En aquel lugar perdido, lleno de personas que se habían olvidado de sí mismas, nadie se acostumbraba jamás a las pesadillas que las acosaban cada noche. También Julia tenía la suya, aunque nunca se la hubiera contado a nadie. Ni siquiera al doctor Engels.

Las pesadillas eran la clave de todo. Era la conclusión a la que había llegado durante los años que llevaba allí encerrada. No sabía qué significaba eso, de qué podrían ser la clave las pesadillas. Pero estaba segura de que no sólo dejarían al descubierto todos los recuerdos perdidos. Y la respuesta podía estar tras esa puerta oculta.

El clamor de la alarma de incendios que perforaba el aire cesó con la misma brusquedad con que había comenzado. Y Julia entró en la oscuridad sin mirar atrás. En la más completa oscuridad.

Capítulo 23

T
ras unos minutos caminando por el desierto, el sudor empezó a deslizarse por la frente de Jack, a pesar de que llevaba puesta su vieja gorra de los Lobos de Nuevo México, el equipo de baloncesto de su universidad. Se la quitó un momento y se secó con la mano. El sol, elevado sobre el horizonte, empezaba a caer como una losa sobre Monument Valley.

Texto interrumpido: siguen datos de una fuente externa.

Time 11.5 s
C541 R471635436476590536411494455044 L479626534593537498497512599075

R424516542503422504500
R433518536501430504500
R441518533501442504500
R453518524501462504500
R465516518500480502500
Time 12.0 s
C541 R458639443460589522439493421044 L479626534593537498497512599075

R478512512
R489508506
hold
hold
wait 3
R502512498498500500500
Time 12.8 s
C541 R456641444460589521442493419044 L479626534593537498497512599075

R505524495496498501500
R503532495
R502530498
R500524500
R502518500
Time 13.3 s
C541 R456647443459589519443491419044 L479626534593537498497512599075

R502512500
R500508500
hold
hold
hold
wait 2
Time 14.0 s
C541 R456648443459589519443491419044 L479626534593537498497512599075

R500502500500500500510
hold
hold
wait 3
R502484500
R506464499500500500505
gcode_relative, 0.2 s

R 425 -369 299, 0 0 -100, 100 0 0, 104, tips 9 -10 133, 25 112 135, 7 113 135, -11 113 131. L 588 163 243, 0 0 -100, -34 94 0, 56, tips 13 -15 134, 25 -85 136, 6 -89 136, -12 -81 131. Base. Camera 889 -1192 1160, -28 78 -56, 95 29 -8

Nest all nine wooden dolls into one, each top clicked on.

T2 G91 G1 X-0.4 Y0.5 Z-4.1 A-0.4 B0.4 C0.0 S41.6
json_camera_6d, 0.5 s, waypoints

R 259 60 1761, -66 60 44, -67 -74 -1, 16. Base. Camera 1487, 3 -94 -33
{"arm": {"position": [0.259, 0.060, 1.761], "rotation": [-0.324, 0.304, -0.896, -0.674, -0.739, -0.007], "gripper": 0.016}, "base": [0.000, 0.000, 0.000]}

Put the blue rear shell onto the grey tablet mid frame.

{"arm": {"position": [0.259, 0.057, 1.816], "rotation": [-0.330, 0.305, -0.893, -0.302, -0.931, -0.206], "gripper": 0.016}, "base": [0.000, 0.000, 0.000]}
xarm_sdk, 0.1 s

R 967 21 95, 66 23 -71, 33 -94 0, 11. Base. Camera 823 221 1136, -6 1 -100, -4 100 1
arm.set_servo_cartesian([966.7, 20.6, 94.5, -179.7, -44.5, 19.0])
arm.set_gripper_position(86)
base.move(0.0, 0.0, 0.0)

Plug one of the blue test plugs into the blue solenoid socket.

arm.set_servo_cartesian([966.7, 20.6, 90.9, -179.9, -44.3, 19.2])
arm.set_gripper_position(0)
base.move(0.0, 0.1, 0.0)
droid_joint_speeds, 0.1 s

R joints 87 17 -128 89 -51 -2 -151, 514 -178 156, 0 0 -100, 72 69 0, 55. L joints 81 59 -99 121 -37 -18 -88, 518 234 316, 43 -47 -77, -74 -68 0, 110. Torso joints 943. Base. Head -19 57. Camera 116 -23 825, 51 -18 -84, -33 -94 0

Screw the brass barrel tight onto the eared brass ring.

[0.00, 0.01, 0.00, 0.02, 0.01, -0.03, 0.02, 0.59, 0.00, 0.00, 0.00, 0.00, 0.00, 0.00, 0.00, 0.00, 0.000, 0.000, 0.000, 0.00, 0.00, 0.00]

A los lados del camino, la escasa vegetación desértica ponía una nota verdusca y parda en el amarillo y naranja del terreno. Era increíble imaginar a los indios campando por ese territorio a la caza del búfalo. Si había un paraje que se asociara con las películas del Viejo Oeste, era ése sin ninguna duda: las altas mesas emergiendo de la tierra yerma como colosos de piedra, las aves carroñeras surcando el cielo sin nubes, o con nubes de albura insuperable; los cactus y chumberas desperdigados, tratando de robar algo de agua del subsuelo sobre el terreno seco…

Sumido en esos pensamientos, Jack llegó al punto desde el que había reconocido el paisaje del dibujo. No se detuvo. Fijó la mirada en la parte más baja, donde podía verse la roma zona pétrea indicada por la cruz que también estaba en el dibujo. Ahora, a pleno día, le parecía aún más evidente que allí había alguna clase de oquedad. La entrada de una cueva subterránea.

Bebió un largo trago de agua de su cantimplora y apretó el paso. Mientras descendía por la suave ladera no pudo evitar volver a recordar el sueño en que se le apareció Pedroche. Había algo en lo que le dijo que era incapaz de explicarse de un modo racional. Por eso estaba allí, a punto de alcanzar esa gruta marcada en un dibujo que no recordaba haber hecho, dispuesto a descubrir la verdad que ocultara.

A un centenar del metros de la formación rocosa, se detuvo un instante. No se había dado cuenta de que estaba jadeando por el calor y la velocidad creciente de su paso, más rápido al son de los latidos de su corazón y la excitación que notaba dentro de sí. Trató de relajarse. Ralentizó la marcha como quien cuenta hasta diez para evitar un acceso de ira. Cada vez más cerca, vio que sus sospechas eran ciertas. Las rocas tenían una especie de corte en un lado, una puerta natural que parecía hender el suelo. Antes de entrar en el túnel, Jack tuvo que apartar los restos de un gran cactus, ya muerto, que había crecido justo delante. Como si se tratara de un vigilante encargado de impedir el paso a cualquier curioso.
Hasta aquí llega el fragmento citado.